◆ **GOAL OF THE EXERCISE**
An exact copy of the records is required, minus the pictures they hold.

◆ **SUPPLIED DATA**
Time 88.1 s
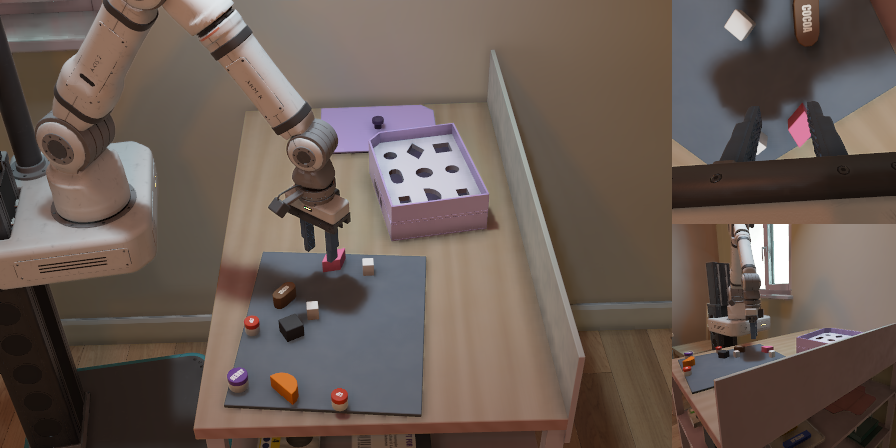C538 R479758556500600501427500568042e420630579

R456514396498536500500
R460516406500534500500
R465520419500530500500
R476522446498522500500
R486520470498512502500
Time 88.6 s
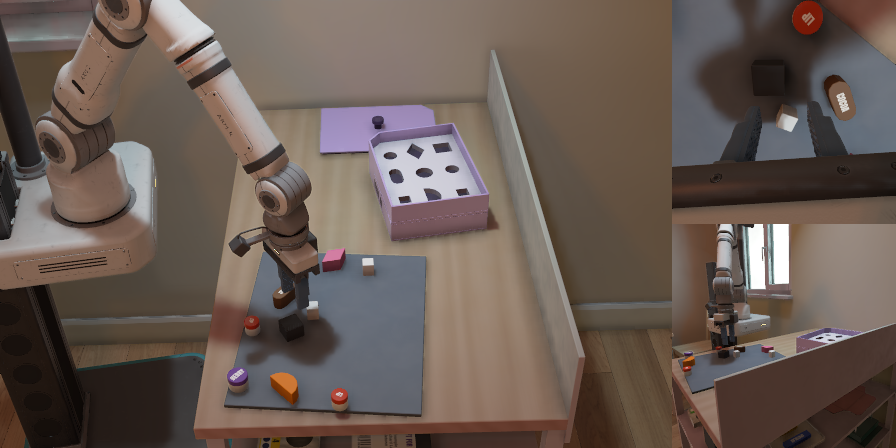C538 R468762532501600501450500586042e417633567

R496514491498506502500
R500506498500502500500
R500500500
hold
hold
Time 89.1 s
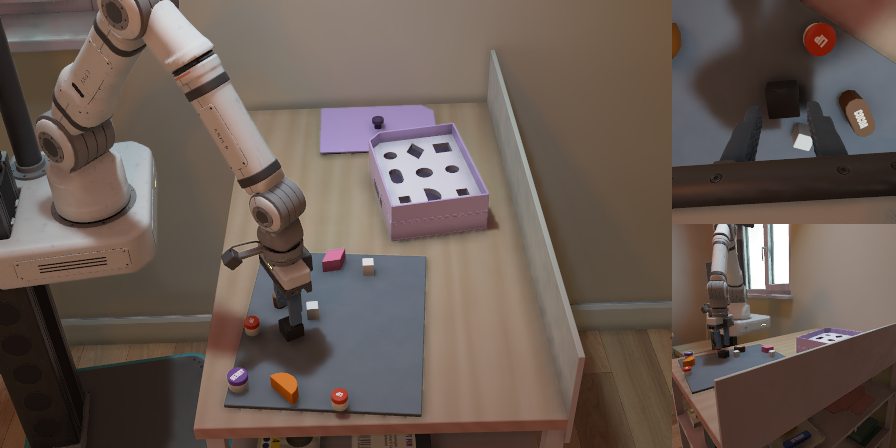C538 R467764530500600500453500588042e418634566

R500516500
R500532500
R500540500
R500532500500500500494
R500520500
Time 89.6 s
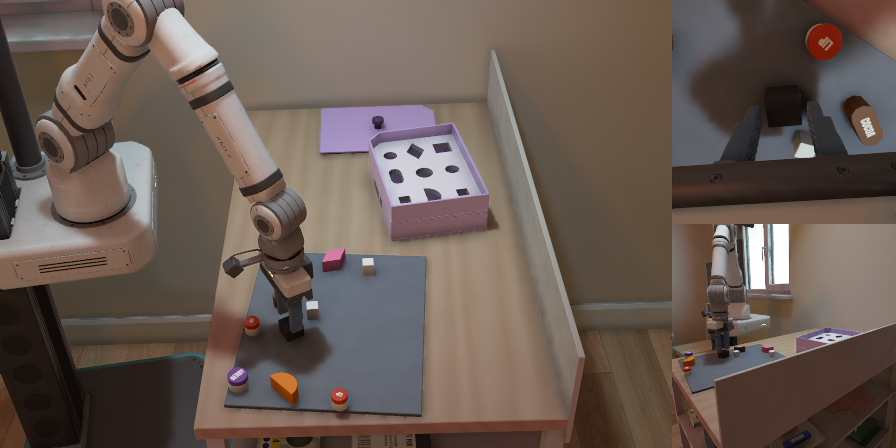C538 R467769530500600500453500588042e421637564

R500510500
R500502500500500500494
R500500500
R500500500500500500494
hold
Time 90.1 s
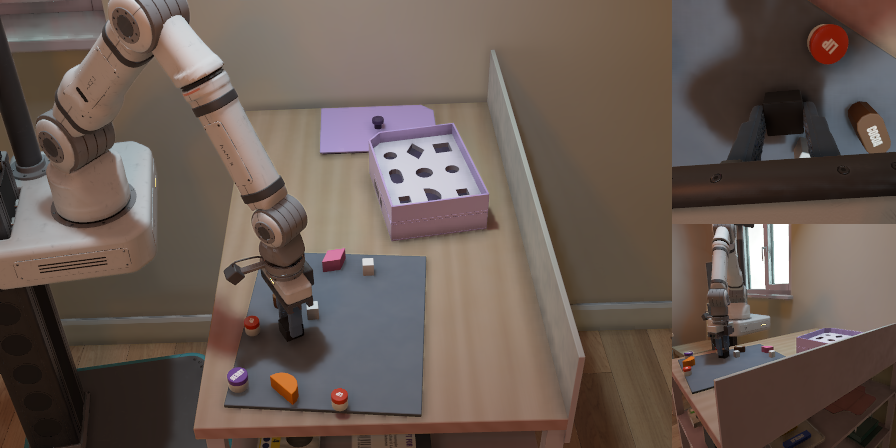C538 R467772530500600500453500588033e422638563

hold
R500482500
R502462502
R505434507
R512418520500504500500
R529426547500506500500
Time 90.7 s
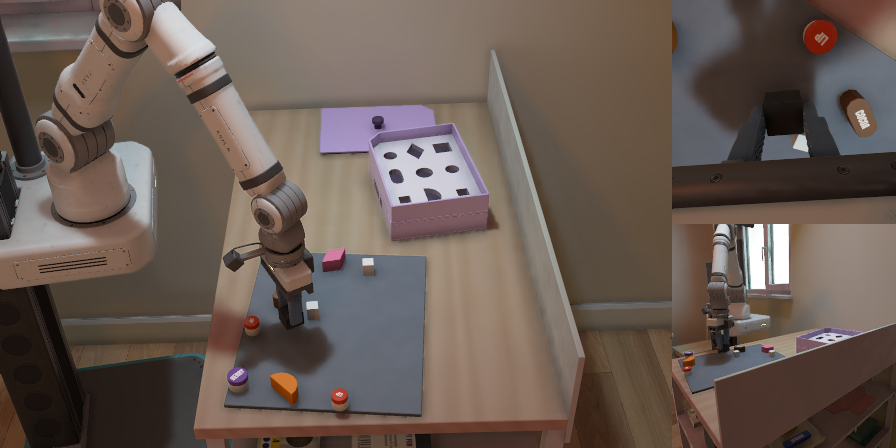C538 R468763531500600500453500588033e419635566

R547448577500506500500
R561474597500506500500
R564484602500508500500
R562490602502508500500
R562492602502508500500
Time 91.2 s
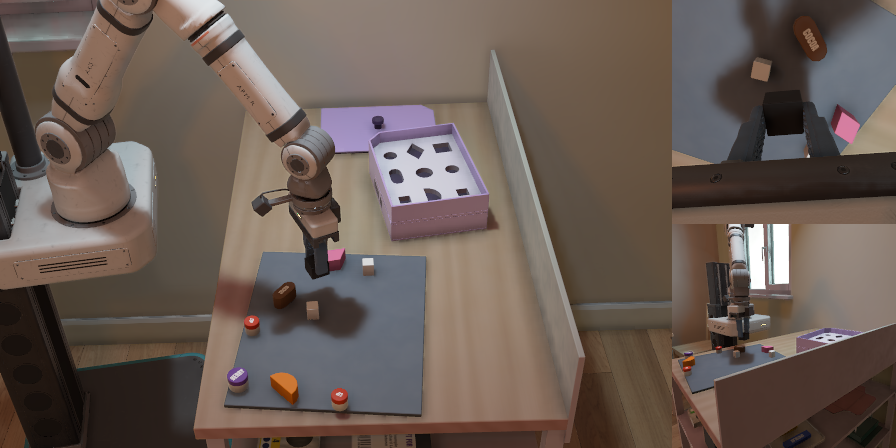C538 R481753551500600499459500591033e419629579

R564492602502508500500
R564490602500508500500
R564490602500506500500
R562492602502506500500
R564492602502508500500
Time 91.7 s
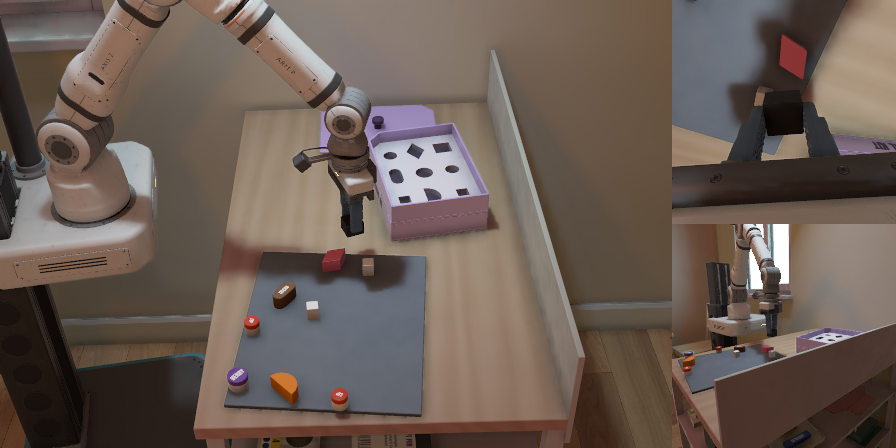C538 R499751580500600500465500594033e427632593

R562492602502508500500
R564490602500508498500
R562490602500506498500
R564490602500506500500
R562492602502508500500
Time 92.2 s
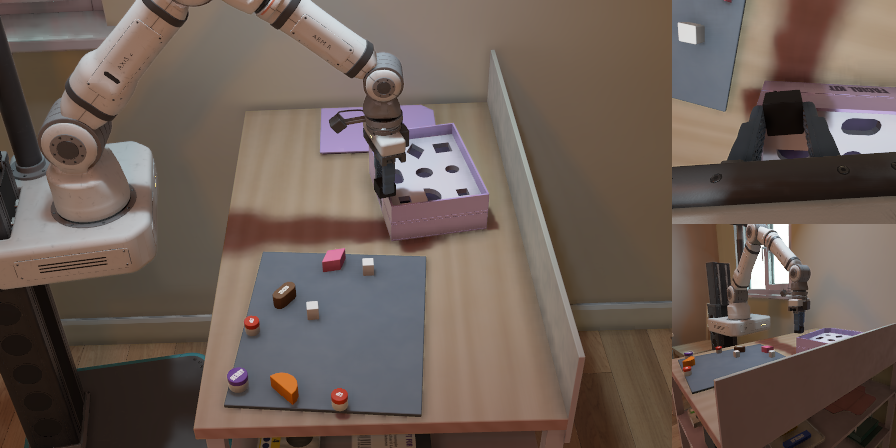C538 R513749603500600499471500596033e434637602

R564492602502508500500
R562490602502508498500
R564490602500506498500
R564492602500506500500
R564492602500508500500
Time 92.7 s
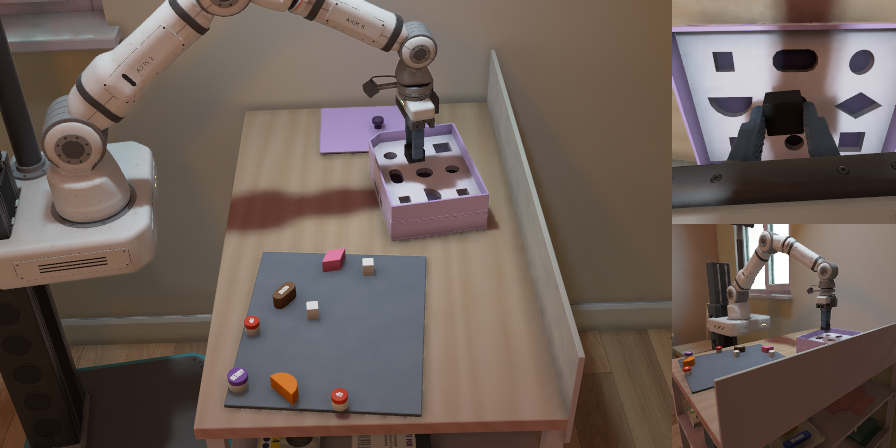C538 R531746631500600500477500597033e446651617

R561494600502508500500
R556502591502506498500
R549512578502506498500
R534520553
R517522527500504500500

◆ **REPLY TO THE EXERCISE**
Time 88.1 s
C538 R479758556500600501427500568042e420630579

R456514396498536500500
R460516406500534500500
R465520419500530500500
R476522446498522500500
R486520470498512502500
Time 88.6 s
C538 R468762532501600501450500586042e417633567

R496514491498506502500
R500506498500502500500
R500500500
hold
hold
Time 89.1 s
C538 R467764530500600500453500588042e418634566

R500516500
R500532500
R500540500
R500532500500500500494
R500520500
Time 89.6 s
C538 R467769530500600500453500588042e421637564

R500510500
R500502500500500500494
R500500500
R500500500500500500494
hold
Time 90.1 s
C538 R467772530500600500453500588033e422638563

hold
R500482500
R502462502
R505434507
R512418520500504500500
R529426547500506500500
Time 90.7 s
C538 R468763531500600500453500588033e419635566

R547448577500506500500
R561474597500506500500
R564484602500508500500
R562490602502508500500
R562492602502508500500
Time 91.2 s
C538 R481753551500600499459500591033e419629579

R564492602502508500500
R564490602500508500500
R564490602500506500500
R562492602502506500500
R564492602502508500500
Time 91.7 s
C538 R499751580500600500465500594033e427632593

R562492602502508500500
R564490602500508498500
R562490602500506498500
R564490602500506500500
R562492602502508500500
Time 92.2 s
C538 R513749603500600499471500596033e434637602

R564492602502508500500
R562490602502508498500
R564490602500506498500
R564492602500506500500
R564492602500508500500
Time 92.7 s
C538 R531746631500600500477500597033e446651617

R561494600502508500500
R556502591502506498500
R549512578502506498500
R534520553
R517522527500504500500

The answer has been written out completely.